Why was the start to spring 2013 so cold?

April 2013 - The Spring of 2013 started with the second coldest March in the UK record since 1910, and was associated with a negative phase of the North Atlantic Oscillation. A number of potential drivers may predispose the climate system to a state which accounts for these conditions.

Why was the start to spring 2013 so cold? A fuller briefing on the cold weather in early spring 2013 has been written by Professor Julia Slingo, Met Office Chief Scientist. (PDF, 896 kB)

UK observations

This ranks March 2013 as joint second (tied with 1947) coldest in the records. Unusually, this March was also colder than the preceding winter months of December (3.8 °C), January (3.3 °C) and February (2.8 °C). This last happened in 1975.

As well as being very cold, March has also been very snowy and joins 2006, 2001, 1995, 1987, 1979, 1970 and 1962 as years when March saw some significant snowfall.

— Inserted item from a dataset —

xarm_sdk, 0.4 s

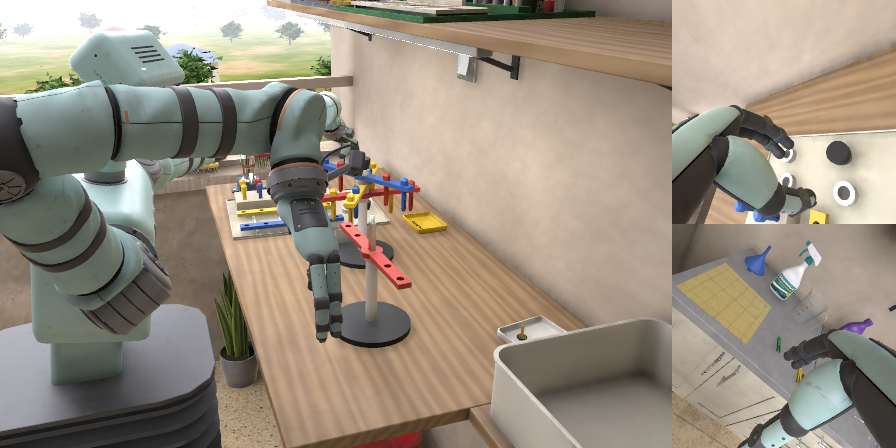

Time series of UK temperatures for March since 1910 Figure 1: Time series of UK temperatures for March since 1910

Global context

The cold temperatures during March were part of a hemisphere-scale pattern of temperature anomalies (Figure 3), which also led to severe cold and snowy conditions across much of Europe, Russia and Ukraine and eastern and northern USA. The large scale pressure pattern was characteristic of the negative phase of the North Atlantic Oscillation (NAO), which is associated with persistent easterly and north-easterly winds bringing very cold air over the UK from northern Europe and Russia.

Distribution of temperature anomalies over the UK from the climatology for 1981-2010. Figure 2: Distribution of temperature anomalies over the UK from the climatology for 1981-2010. Surface air temperature anomalies over the northern hemisphere for March 2013. Figure 3: Surface air temperature anomalies over the northern hemisphere for March 2013.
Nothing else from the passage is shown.